Henry C. Karlson, professor of law at Indiana University School of Law-Indianapolis, thinks the religious issue during trial will be unavoidable.

“Indiana law has provided a balance between religious rights and medical treatment of children,” Karlson said. “We are not going to call you a criminal for not seeking medical treatment. What we try to do is weigh the rights of parents and religion and the right of a child to live and be healthy.”

He explained that a parent with a strong religious conviction has an option to call the state and have it intervene.

“You do not have to violate your religious belief,” he said. Help is available through the Office of Family and Children.

But Karlson offered a warning.

“If the state does not get to intervene, at that point we feel the weight on the scales of justice call for some sanctions,” he said. “You can’t sacrifice your child for your religious beliefs.”

Rhianna was born Aug. 17 at her parents’ home in the 1500 block of West Ind. 44. A relative from Oklahoma acted as a midwife during the delivery, and there were complications, said David Lutz, now Johnson County’s coroner.

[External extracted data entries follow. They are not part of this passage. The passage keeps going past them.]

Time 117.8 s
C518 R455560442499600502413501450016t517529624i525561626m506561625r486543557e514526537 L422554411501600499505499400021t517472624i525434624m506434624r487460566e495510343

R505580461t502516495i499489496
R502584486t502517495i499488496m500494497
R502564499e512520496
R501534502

Relatives told Lutz that Rhianna’s umbilical cord was wrapped around her neck and arm. The baby developed difficulty breathing and her condition worsened, he said.

Church elders were called to the home to pray for the baby’s recovery. But about 12:30 a.m. Aug. 19, Rhianna died. An autopsy determined the cause of death to be sepsis. Sepsis is an infection in the blood or tissue that spreads through the body. It can be treated with antibiotics.

“We believe she would have lived if she had been taken to see a doctor,” said Johnson County Sheriff’s Maj. Steve Byerly.

The Schmidts had a previous run-in with authorities over medical care, but it ended in a successful birth.

In 1999, while six months pregnant with her first child, Maleta Schmidt became ill at home with kidney problems and was in and out of consciousness. An anonymous caller notified police, and Schmidt was taken to St. Francis Hospital in Beech Grove, where a daughter was born.

Hospital officials said that because Maleta Schmidt wasn’t competent to ask that she and her newborn daughter be released, her family could not request a discharge.

After Schmidt was deemed competent to make the request, she was discharged after 10 days.